- Court: United States Court of Appeals for the Second Circuit
- Full case name: United States v. Crimmins
- Decided: November 3, 1941
- Citation: 123 F.2d 271

Court membership
- Judges sitting: Learned Hand, Thomas Walter Swan, Augustus Noble Hand

Case opinions
- Majority: L. Hand, joined by a unanimous court

= United States v. Crimmins =

American legal case

United States v. Crimmins, 123 F.2d 271 (2d Cir. 1941), was a case before the United States Court of Appeals for the Second Circuit about conspiracy to transport stolen securities in interstate commerce, 18 U.S.C. § 415 (1940 ed.). John D. Crimmins, a lawyer practicing in Syracuse, New York, was convicted for his part in a conspiracy in which he bought stolen securities from an accomplice who also lived in New York.
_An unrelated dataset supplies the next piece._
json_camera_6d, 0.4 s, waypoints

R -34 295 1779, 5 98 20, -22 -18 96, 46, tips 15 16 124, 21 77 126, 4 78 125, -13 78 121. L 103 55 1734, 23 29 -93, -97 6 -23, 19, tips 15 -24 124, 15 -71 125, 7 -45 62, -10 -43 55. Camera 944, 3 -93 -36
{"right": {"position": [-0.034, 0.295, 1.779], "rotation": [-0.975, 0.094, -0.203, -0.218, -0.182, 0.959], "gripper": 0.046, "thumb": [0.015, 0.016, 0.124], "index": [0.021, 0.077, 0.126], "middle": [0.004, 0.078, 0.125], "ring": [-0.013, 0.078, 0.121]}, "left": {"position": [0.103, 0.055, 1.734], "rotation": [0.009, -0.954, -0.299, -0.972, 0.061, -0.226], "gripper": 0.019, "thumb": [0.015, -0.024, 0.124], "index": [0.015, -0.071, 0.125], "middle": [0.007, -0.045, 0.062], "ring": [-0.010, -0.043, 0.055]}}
Crimmins appealed on the grounds that he did not know the bonds had been transported across state lines.

Judge Learned Hand wrote the court's opinion. He reasoned that a jury may have found Crimmins guilty of the substantive offense of using interstate commerce in the commission of a crime because he knowingly bought stolen bonds even if he didn't know where they were from, but that "It is never permissible to enlarge the scope of the conspiracy itself by proving that some of the conspirators, unknown to the rest, have done what was beyond the reasonable intendment of the common understanding". According to Hand, people can only be charged for the actions of co-conspirators that were mutually agreed upon. He gave the analogy, "While one may, for instance, be guilty of running past a traffic light of whose existence one is ignorant, one cannot be guilty of conspiring to run past such a light, for one cannot agree to run past a light unless one supposes that there is a light to run past".

In United States v. Feola (1975), the Supreme Court rejected Hand's analogy, holding that conspiracy to assault a federal agent required no greater mens rea than the substantive crime of assault.